How do you make a 30-year archive more accessible, searchable, and editor-friendly?
Artangel came to us needing a web platform to showcase an archive spanning three decades. One where editors could publish independently, WCAG AA standards were met, and the distinctive identity shined through. We crafted an interactive platform that empowered the team, embodied the brand, and made the site easier for everyone to use.
TL;DR – the top takeaways
1.5k pages and 1.3k content modules migrated
to a new flexy CMS that saves editors time
80+ projects surfaced
across 400 active pages for increased content discovery
300+ videos and audio clips unearthed
making more complex content findable
WCAG AA standards met
with accessibility from the start, not an afterthought
Editors empowered
using content blocks that make publishing easy
Brand identity preserved
so Artangel didn't lose its distinct personality
Extraordinary art in unexpected places
For more than 30 years, Artangel has commissioned and produced the kind of works that don't hang in galleries – they hum in the bones of cities, echo through disused tube stations, and linger in prison cells.
There’s no red tape here. No polite white walls or hushed curators. Instead, you might find:
- A church crypt turned into a sound chamber
- An abandoned council flat coated in blue crystals
- A Croydon Wetherspoons stuffed with postcards, Polly Pockets, and a carpet-clad Ford Escort
Together, this tapestry of site-specific artworks stretch the imagination and defy categorisation. So it was vital that the nonprofit's digital platform did the same.
Cursive patiently listened to our needs and offered design solutions at each step of the process, creating bespoke elements to address the numerous exceptional cases for each type of page we required.
The challenge:
Make it work for all but keep it unmistakably Artangel
Artangel’s previous website was as distinctive as its projects, but not always easy to use. Built more than a decade ago to archive past exhibitions and projects, it couldn’t keep up with the charity’s evolving needs.
Text overlapped images. Navigation danced around unpredictably. And behind the scenes, the Django CMS required a 60-page user manual just to operate.
The team didn’t want to lose the character that made their site so unmistakably Artangel, but they did want to:
- Improve accessibility to make the platform inclusive and effortless for everyone to use.

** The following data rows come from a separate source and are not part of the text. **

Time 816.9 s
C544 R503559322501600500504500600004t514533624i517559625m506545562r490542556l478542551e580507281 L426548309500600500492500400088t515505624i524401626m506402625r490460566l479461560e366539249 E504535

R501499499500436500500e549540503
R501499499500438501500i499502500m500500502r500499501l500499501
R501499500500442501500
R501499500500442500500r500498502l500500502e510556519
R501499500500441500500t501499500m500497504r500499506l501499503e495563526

- Move to a more user-friendly CMS, giving editors and digital coordinators creative freedom to shape, manage, and scale content.

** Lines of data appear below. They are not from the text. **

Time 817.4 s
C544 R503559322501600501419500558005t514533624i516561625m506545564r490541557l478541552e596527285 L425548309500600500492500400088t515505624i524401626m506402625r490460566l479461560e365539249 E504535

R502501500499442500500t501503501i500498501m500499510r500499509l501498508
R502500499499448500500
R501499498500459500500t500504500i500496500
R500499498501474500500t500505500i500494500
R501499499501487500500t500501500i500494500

- Surface buried-but-important legacy content, such as podcasts, films, audio, and essays.
In short: less rigidity, more possibility. Retain the magic, remove the friction.

Making sense of Artangel’s unique organisational outputs was a challenge Cursive took up in stride. The result is a flexible CMS and clean front-end design that allows us to build pages that match our diverse programme whilst maintaining our brand identity.

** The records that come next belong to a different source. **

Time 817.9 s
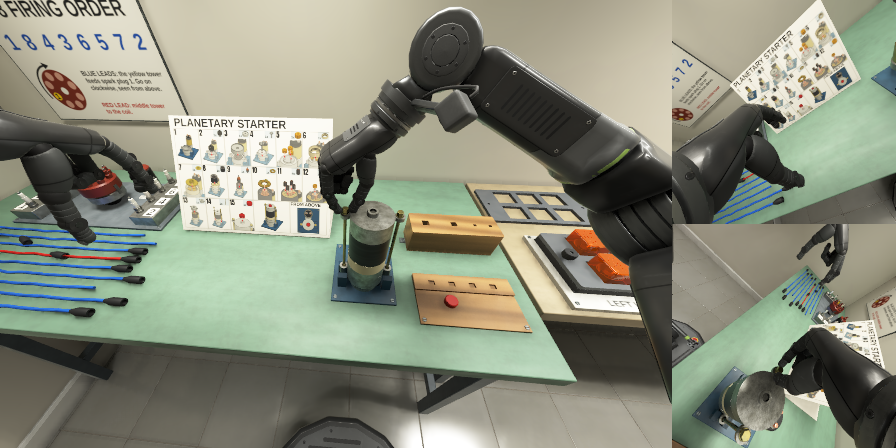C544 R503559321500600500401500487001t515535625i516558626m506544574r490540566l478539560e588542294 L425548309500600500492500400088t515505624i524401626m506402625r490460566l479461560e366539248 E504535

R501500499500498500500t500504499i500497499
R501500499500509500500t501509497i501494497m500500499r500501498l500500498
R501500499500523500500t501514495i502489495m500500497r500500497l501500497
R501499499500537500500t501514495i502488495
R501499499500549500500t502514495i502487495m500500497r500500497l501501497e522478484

The impact: Content made easier to publish, search, navigate, and act on
Artangel’s new site is familiar yet frictionless. It preserves its offbeat charm while opening the door wider than ever to supporters. It’s:
An infinite platform to help content travel further
Artangel’s team weren’t looking to reinvent themselves. They simply wanted their digital presence to feel as inclusive, intuitive, and alive as the work itself – whether that unfolds in a disused power station or exists purely online. And now, it does. It’s still eccentric. Still full of rabbit holes and surprise rooms. But it finally invites you in – accessible, flexible, and joyful to edit. The archive isn’t a static record anymore, but a living, breathing universe of art – ready for whatever comes next.
The process:
From exhibits to exploration
What we learned
The task wasn’t to redesign from scratch, but to translate the Artangel’s unique essence into an easy-to-use platform. We only stripped away features that obstructed, and only added what delighted – we’re really proud of how it all balances clarity with curiosity.